Se somos mães, observemos se somos capazes de responder às exigências dos filhos pequenos ou se fugimos dos compromissos de disponibilidade corporal. Essas pequenas reações estão ligadas ao modo como vivemos nosso próprio corpo, seja com a fluidez do contato ou com a distância e a dor.
Comida como substituta da comida emocional
Também é frequente que o alimento tenha se tornado uma substância de preenchimento afetivo , na ausência da proximidade emocional materna de que teríamos necessitado.
- Uma maneira automática de preencher esse vazio é por meio do desejo de comer demais que surge quando nos sentimos minimamente desprezados, humilhados ou invisíveis. Às vezes, um pequeno gatilho é suficiente para que a sensação de vazio ou invisibilidade faça disparar o alarme. Em geral, acontece quando ninguém nos vê.

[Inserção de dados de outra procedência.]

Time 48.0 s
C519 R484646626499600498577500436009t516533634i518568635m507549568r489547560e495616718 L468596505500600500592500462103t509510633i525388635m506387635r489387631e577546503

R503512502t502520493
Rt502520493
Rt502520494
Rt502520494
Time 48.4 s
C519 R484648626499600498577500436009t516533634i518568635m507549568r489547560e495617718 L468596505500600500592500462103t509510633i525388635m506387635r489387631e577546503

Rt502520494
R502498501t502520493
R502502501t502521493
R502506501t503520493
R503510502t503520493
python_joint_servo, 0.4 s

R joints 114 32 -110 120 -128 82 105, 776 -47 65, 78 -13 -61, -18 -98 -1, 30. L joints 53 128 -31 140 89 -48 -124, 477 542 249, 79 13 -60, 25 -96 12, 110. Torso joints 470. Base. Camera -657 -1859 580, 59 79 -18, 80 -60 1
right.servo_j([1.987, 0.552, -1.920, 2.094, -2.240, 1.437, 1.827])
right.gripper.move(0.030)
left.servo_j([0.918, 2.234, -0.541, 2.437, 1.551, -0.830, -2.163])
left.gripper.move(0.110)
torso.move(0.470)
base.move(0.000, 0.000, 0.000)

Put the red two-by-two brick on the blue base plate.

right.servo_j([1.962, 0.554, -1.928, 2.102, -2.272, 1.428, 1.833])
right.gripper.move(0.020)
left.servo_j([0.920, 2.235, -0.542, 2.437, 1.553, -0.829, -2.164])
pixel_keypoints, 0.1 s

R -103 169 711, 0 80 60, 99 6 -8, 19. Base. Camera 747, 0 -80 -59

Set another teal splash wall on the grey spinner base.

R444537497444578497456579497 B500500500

Esse ato nos anestesia , ou seja, temos a sensação de que existe um eu externo que age. Então, há um eu interior que parece impotente. É por isso que a comida toma conta da cena.
- O subsequente sentimento de derrota é enorme. É semelhante à derrota no vínculo com nossa mãe, porque ficamos à mercê de sua distância. Naquela época, o pedaço de comida tem um poder avassalador. Tanto quanto aquele que demos a nossa mãe desde que éramos crianças, quando obviamente não tínhamos idade ou maturidade psíquica suficiente para rejeitar a única entidade nutridora que conhecíamos.
- Então nos sentimos as pessoas mais desagradáveis do mundo. Não admira que ninguém (mãe) nos ame. Sabemos que fomos possuídos por uma força externa e não tivemos força para dizer não. Mais uma vez eles fizeram conosco o que queriam e naquele turbilhão de desejos alheios deixamos de existir.
- Então, a reação mais comum é o isolamento. E se formos deixados sozinhos, o vazio e a solidão aumentarão nossa necessidade de preenchimento e o que teremos em mãos será mais comida. O circuito está estabelecido.
Recuperar o amor próprio
A melhor forma de decidir se queremos comer ou não é estar com alguém afetuoso e próximo. A compulsão alimentar é a confirmação da solidão que nos oprime.
Por outro lado, quando conseguimos fluir em um vínculo de amor, deixamos de estar desesperados. Deixe-nos saber que a batalha não é contra a comida, mas contra o desejo de ser amado . Agora somos adultos e nossa mãe verdadeira não importa mais. O que importa é a consciência que temos de nossas experiências passadas e a possibilidade de entrar em relacionamentos atuais agradáveis.
Em última análise, estamos atendendo à necessidade real e desesperada de afeto. Todo o resto é um mal-entendido.
É claro que aqueles de nós que estão mais privados de nosso próprio corpo ficarão mais vulneráveis às imposições sociais. A pressa em agradar e ser valioso na medida em que o outro nos aceita nos deixa sem corpo, sem alma, sem direção. Só nós mesmos podemos decidir ser essa pessoa que somos e esse corpo maravilhoso e perfeito que temos.